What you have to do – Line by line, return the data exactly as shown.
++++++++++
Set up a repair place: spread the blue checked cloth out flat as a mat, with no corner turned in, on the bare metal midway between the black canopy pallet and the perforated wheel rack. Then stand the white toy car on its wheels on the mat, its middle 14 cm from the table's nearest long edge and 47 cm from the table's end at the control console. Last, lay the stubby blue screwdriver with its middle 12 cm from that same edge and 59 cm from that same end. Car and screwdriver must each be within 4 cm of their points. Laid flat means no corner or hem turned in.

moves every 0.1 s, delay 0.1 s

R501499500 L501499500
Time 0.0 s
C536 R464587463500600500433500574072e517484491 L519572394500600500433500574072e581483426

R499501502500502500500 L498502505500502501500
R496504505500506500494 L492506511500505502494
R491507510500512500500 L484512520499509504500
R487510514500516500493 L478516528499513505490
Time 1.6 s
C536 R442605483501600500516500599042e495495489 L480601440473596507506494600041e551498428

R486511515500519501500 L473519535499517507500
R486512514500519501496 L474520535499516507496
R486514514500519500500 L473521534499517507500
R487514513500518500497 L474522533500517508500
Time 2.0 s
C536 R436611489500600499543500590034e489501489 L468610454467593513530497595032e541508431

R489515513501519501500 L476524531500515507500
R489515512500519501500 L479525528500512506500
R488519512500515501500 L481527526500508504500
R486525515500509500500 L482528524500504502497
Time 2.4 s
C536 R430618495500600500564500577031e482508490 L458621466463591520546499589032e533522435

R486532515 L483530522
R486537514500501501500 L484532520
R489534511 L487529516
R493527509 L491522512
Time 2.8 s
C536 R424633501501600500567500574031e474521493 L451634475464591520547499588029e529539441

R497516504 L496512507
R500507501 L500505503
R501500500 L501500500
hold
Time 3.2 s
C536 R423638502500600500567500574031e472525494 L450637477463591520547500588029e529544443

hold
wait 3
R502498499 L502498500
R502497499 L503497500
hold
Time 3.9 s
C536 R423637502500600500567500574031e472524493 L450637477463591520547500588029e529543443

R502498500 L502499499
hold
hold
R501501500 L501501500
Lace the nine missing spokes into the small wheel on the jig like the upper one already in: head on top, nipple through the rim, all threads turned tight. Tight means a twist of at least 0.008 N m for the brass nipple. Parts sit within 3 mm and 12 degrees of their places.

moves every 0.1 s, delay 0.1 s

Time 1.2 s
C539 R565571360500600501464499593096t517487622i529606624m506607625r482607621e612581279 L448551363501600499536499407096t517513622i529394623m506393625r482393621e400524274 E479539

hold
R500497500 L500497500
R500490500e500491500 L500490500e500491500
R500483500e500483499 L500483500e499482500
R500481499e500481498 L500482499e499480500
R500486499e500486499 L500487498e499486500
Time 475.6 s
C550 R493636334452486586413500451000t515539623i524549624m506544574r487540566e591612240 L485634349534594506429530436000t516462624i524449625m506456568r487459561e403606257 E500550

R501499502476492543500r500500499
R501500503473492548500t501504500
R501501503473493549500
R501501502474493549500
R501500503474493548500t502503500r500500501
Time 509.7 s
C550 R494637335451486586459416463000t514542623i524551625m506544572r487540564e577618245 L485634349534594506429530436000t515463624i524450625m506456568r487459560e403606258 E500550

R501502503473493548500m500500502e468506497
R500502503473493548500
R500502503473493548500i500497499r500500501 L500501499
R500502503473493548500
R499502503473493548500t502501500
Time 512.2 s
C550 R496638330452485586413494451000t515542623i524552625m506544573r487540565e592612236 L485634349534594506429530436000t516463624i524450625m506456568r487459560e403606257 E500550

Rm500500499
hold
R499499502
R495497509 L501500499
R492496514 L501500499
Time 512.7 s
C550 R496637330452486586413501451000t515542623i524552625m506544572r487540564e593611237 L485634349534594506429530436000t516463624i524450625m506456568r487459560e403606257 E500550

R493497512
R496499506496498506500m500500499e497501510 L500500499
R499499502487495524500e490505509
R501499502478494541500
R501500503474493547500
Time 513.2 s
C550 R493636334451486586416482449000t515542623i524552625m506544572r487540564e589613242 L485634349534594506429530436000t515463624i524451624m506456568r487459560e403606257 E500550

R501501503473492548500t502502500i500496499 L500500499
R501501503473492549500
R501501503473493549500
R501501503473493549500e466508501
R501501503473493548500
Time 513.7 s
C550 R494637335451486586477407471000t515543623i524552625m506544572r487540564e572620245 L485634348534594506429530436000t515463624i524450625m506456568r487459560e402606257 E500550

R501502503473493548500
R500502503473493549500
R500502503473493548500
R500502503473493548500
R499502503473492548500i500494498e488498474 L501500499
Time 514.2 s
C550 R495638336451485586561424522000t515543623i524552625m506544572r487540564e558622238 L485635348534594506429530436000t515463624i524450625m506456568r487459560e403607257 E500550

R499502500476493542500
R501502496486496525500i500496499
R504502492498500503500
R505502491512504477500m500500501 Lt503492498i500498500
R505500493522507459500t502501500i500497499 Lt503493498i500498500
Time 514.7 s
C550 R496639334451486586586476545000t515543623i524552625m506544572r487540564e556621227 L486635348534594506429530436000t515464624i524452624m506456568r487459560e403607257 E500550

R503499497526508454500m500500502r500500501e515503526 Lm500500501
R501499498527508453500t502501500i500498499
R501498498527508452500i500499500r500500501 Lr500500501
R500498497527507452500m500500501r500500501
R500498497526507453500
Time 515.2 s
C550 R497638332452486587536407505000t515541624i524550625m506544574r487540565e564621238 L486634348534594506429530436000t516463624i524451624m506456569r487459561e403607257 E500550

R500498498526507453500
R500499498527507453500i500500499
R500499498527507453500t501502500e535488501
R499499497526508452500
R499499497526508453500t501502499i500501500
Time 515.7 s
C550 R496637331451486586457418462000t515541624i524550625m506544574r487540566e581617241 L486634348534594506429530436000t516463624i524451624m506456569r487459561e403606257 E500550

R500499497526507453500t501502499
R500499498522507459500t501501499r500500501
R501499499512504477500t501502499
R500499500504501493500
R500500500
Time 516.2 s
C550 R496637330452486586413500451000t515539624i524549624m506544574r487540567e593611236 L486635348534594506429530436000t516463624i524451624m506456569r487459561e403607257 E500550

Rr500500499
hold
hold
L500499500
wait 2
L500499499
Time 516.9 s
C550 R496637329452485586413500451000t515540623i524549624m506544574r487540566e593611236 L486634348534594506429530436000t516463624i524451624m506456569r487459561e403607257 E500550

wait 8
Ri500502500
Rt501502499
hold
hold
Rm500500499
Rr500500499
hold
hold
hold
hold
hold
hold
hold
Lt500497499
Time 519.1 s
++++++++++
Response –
Set up a repair place: spread the blue checked cloth out flat as a mat, with no corner turned in, on the bare metal midway between the black canopy pallet and the perforated wheel rack. Then stand the white toy car on its wheels on the mat, its middle 14 cm from the table's nearest long edge and 47 cm from the table's end at the control console. Last, lay the stubby blue screwdriver with its middle 12 cm from that same edge and 59 cm from that same end. Car and screwdriver must each be within 4 cm of their points. Laid flat means no corner or hem turned in.

moves every 0.1 s, delay 0.1 s

R501499500 L501499500
Time 0.0 s
C536 R464587463500600500433500574072e517484491 L519572394500600500433500574072e581483426

R499501502500502500500 L498502505500502501500
R496504505500506500494 L492506511500505502494
R491507510500512500500 L484512520499509504500
R487510514500516500493 L478516528499513505490
Time 1.6 s
C536 R442605483501600500516500599042e495495489 L480601440473596507506494600041e551498428

R486511515500519501500 L473519535499517507500
R486512514500519501496 L474520535499516507496
R486514514500519500500 L473521534499517507500
R487514513500518500497 L474522533500517508500
Time 2.0 s
C536 R436611489500600499543500590034e489501489 L468610454467593513530497595032e541508431

R489515513501519501500 L476524531500515507500
R489515512500519501500 L479525528500512506500
R488519512500515501500 L481527526500508504500
R486525515500509500500 L482528524500504502497
Time 2.4 s
C536 R430618495500600500564500577031e482508490 L458621466463591520546499589032e533522435

R486532515 L483530522
R486537514500501501500 L484532520
R489534511 L487529516
R493527509 L491522512
Time 2.8 s
C536 R424633501501600500567500574031e474521493 L451634475464591520547499588029e529539441

R497516504 L496512507
R500507501 L500505503
R501500500 L501500500
hold
Time 3.2 s
C536 R423638502500600500567500574031e472525494 L450637477463591520547500588029e529544443

hold
wait 3
R502498499 L502498500
R502497499 L503497500
hold
Time 3.9 s
C536 R423637502500600500567500574031e472524493 L450637477463591520547500588029e529543443

R502498500 L502499499
hold
hold
R501501500 L501501500
Lace the nine missing spokes into the small wheel on the jig like the upper one already in: head on top, nipple through the rim, all threads turned tight. Tight means a twist of at least 0.008 N m for the brass nipple. Parts sit within 3 mm and 12 degrees of their places.

moves every 0.1 s, delay 0.1 s

Time 1.2 s
C539 R565571360500600501464499593096t517487622i529606624m506607625r482607621e612581279 L448551363501600499536499407096t517513622i529394623m506393625r482393621e400524274 E479539

hold
R500497500 L500497500
R500490500e500491500 L500490500e500491500
R500483500e500483499 L500483500e499482500
R500481499e500481498 L500482499e499480500
R500486499e500486499 L500487498e499486500
Time 475.6 s
C550 R493636334452486586413500451000t515539623i524549624m506544574r487540566e591612240 L485634349534594506429530436000t516462624i524449625m506456568r487459561e403606257 E500550

R501499502476492543500r500500499
R501500503473492548500t501504500
R501501503473493549500
R501501502474493549500
R501500503474493548500t502503500r500500501
Time 509.7 s
C550 R494637335451486586459416463000t514542623i524551625m506544572r487540564e577618245 L485634349534594506429530436000t515463624i524450625m506456568r487459560e403606258 E500550

R501502503473493548500m500500502e468506497
R500502503473493548500
R500502503473493548500i500497499r500500501 L500501499
R500502503473493548500
R499502503473493548500t502501500
Time 512.2 s
C550 R496638330452485586413494451000t515542623i524552625m506544573r487540565e592612236 L485634349534594506429530436000t516463624i524450625m506456568r487459560e403606257 E500550

Rm500500499
hold
R499499502
R495497509 L501500499
R492496514 L501500499
Time 512.7 s
C550 R496637330452486586413501451000t515542623i524552625m506544572r487540564e593611237 L485634349534594506429530436000t516463624i524450625m506456568r487459560e403606257 E500550

R493497512
R496499506496498506500m500500499e497501510 L500500499
R499499502487495524500e490505509
R501499502478494541500
R501500503474493547500
Time 513.2 s
C550 R493636334451486586416482449000t515542623i524552625m506544572r487540564e589613242 L485634349534594506429530436000t515463624i524451624m506456568r487459560e403606257 E500550

R501501503473492548500t502502500i500496499 L500500499
R501501503473492549500
R501501503473493549500
R501501503473493549500e466508501
R501501503473493548500
Time 513.7 s
C550 R494637335451486586477407471000t515543623i524552625m506544572r487540564e572620245 L485634348534594506429530436000t515463624i524450625m506456568r487459560e402606257 E500550

R501502503473493548500
R500502503473493549500
R500502503473493548500
R500502503473493548500
R499502503473492548500i500494498e488498474 L501500499
Time 514.2 s
C550 R495638336451485586561424522000t515543623i524552625m506544572r487540564e558622238 L485635348534594506429530436000t515463624i524450625m506456568r487459560e403607257 E500550

R499502500476493542500
R501502496486496525500i500496499
R504502492498500503500
R505502491512504477500m500500501 Lt503492498i500498500
R505500493522507459500t502501500i500497499 Lt503493498i500498500
Time 514.7 s
C550 R496639334451486586586476545000t515543623i524552625m506544572r487540564e556621227 L486635348534594506429530436000t515464624i524452624m506456568r487459560e403607257 E500550

R503499497526508454500m500500502r500500501e515503526 Lm500500501
R501499498527508453500t502501500i500498499
R501498498527508452500i500499500r500500501 Lr500500501
R500498497527507452500m500500501r500500501
R500498497526507453500
Time 515.2 s
C550 R497638332452486587536407505000t515541624i524550625m506544574r487540565e564621238 L486634348534594506429530436000t516463624i524451624m506456569r487459561e403607257 E500550

R500498498526507453500
R500499498527507453500i500500499
R500499498527507453500t501502500e535488501
R499499497526508452500
R499499497526508453500t501502499i500501500
Time 515.7 s
C550 R496637331451486586457418462000t515541624i524550625m506544574r487540566e581617241 L486634348534594506429530436000t516463624i524451624m506456569r487459561e403606257 E500550

R500499497526507453500t501502499
R500499498522507459500t501501499r500500501
R501499499512504477500t501502499
R500499500504501493500
R500500500
Time 516.2 s
C550 R496637330452486586413500451000t515539624i524549624m506544574r487540567e593611236 L486635348534594506429530436000t516463624i524451624m506456569r487459561e403607257 E500550

Rr500500499
hold
hold
L500499500
wait 2
L500499499
Time 516.9 s
C550 R496637329452485586413500451000t515540623i524549624m506544574r487540566e593611236 L486634348534594506429530436000t516463624i524451624m506456569r487459561e403607257 E500550

wait 8
Ri500502500
Rt501502499
hold
hold
Rm500500499
Rr500500499
hold
hold
hold
hold
hold
hold
hold
Lt500497499
Time 519.1 s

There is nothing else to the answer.